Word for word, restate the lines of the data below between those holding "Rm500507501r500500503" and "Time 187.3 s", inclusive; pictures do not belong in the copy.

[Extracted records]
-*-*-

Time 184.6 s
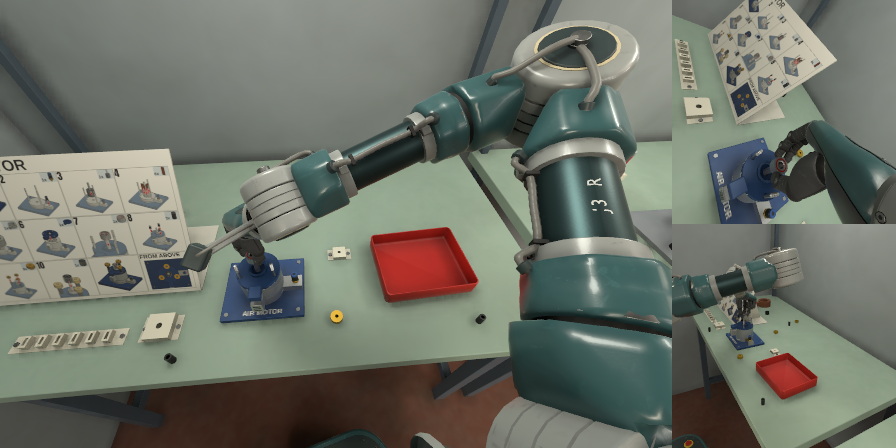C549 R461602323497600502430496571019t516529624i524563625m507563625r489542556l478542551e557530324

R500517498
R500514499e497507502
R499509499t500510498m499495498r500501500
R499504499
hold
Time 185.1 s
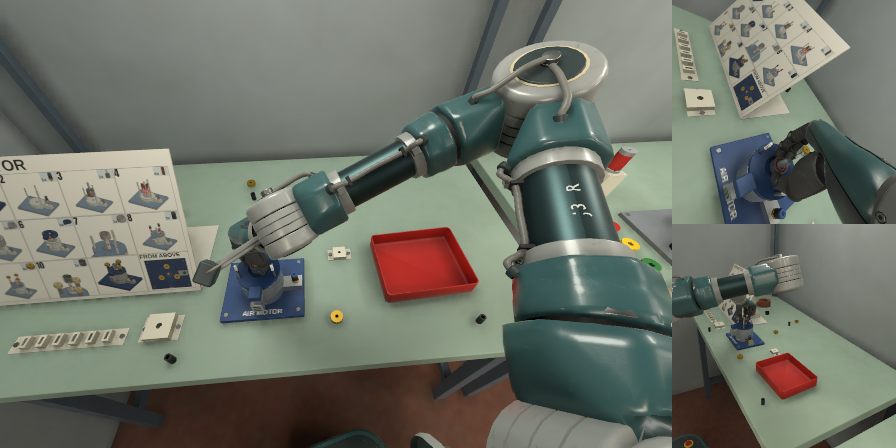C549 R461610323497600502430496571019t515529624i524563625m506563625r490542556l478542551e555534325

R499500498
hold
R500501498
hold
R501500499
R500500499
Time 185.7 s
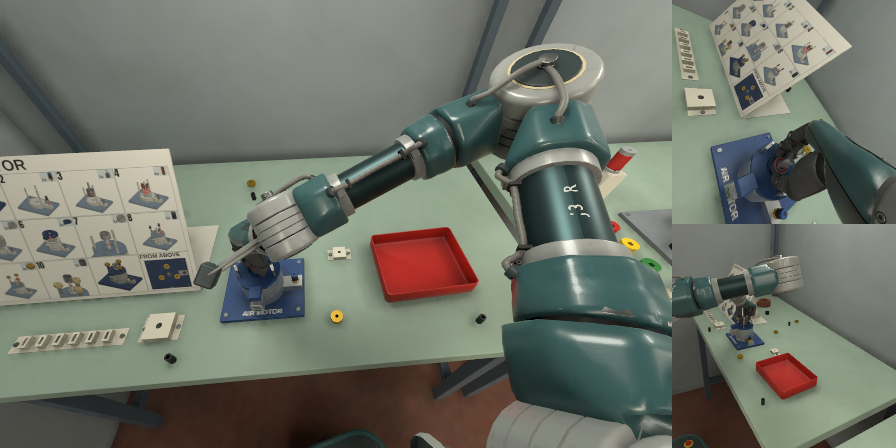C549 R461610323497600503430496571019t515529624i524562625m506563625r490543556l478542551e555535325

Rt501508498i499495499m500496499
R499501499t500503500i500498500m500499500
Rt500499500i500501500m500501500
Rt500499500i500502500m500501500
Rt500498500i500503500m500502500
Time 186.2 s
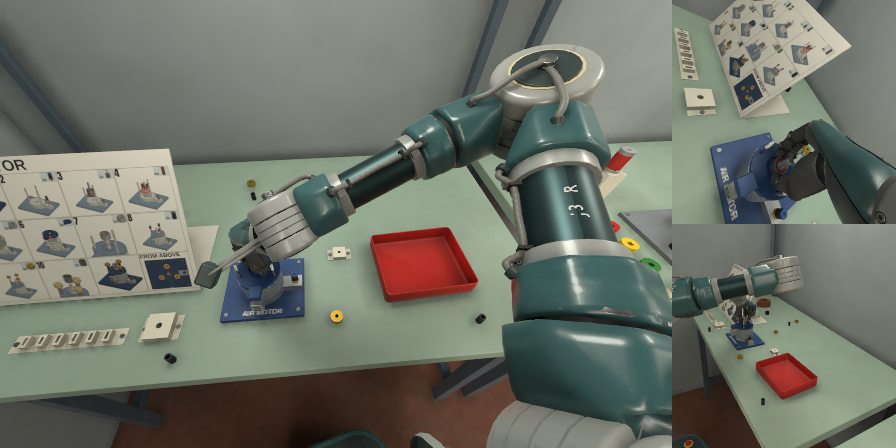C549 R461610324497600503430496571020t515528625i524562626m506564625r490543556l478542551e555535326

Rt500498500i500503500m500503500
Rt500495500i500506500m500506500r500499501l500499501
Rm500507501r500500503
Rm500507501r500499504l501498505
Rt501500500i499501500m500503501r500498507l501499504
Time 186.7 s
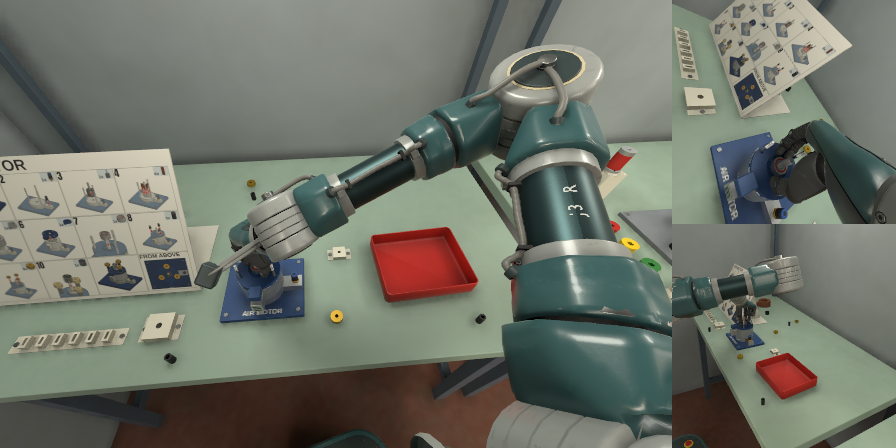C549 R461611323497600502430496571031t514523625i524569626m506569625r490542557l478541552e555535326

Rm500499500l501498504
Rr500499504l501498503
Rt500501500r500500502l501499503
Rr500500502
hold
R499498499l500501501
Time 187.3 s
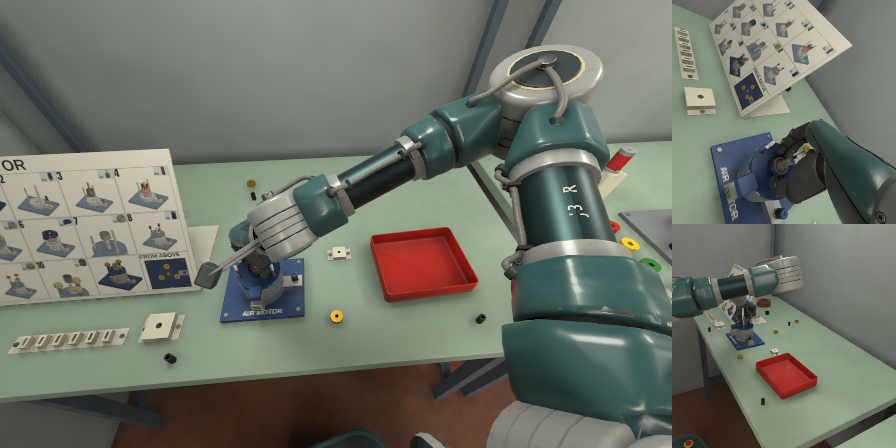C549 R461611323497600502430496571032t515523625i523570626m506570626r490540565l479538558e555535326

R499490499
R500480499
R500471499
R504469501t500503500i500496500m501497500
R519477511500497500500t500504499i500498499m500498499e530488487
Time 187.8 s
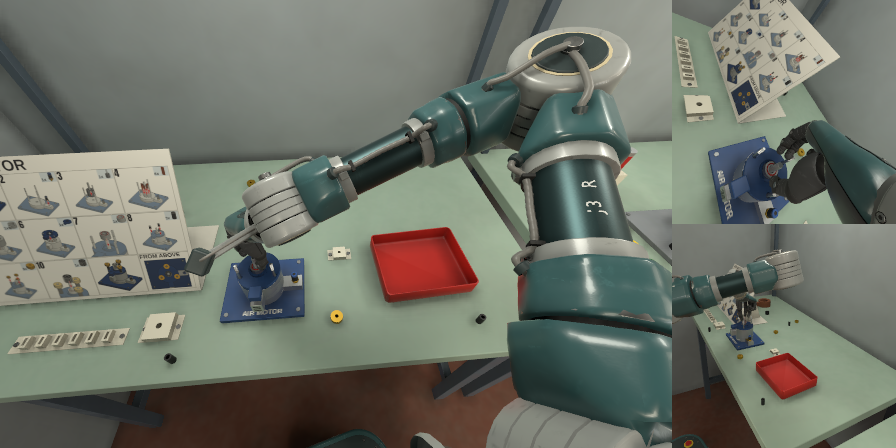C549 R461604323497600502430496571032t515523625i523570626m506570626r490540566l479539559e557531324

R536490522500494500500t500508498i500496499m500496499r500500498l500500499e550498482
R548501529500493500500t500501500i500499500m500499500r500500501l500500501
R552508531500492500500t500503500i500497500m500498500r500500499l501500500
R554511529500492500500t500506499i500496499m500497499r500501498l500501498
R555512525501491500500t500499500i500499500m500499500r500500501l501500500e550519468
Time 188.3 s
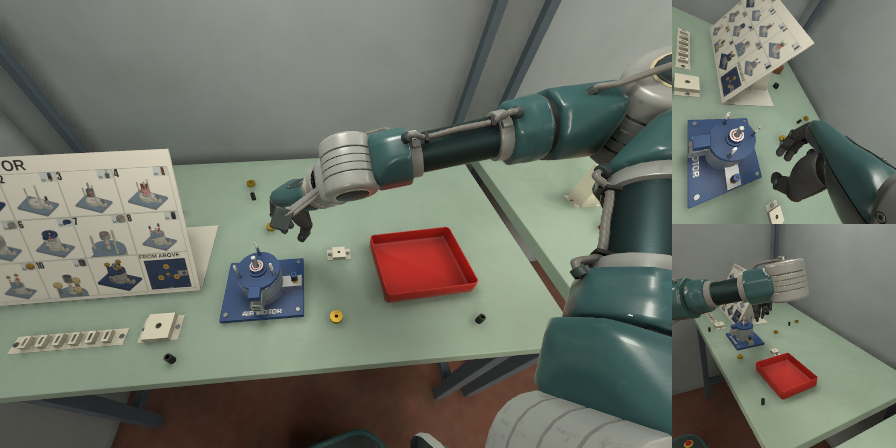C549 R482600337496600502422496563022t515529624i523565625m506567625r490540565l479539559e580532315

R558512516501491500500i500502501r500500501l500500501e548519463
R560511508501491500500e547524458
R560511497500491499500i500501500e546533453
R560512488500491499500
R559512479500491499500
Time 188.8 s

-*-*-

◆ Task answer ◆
Rm500507501r500500503
Rm500507501r500499504l501498505
Rt501500500i499501500m500503501r500498507l501499504
Time 186.7 s
C549 R461611323497600502430496571031t514523625i524569626m506569625r490542557l478541552e555535326

Rm500499500l501498504
Rr500499504l501498503
Rt500501500r500500502l501499503
Rr500500502
hold
R499498499l500501501
Time 187.3 s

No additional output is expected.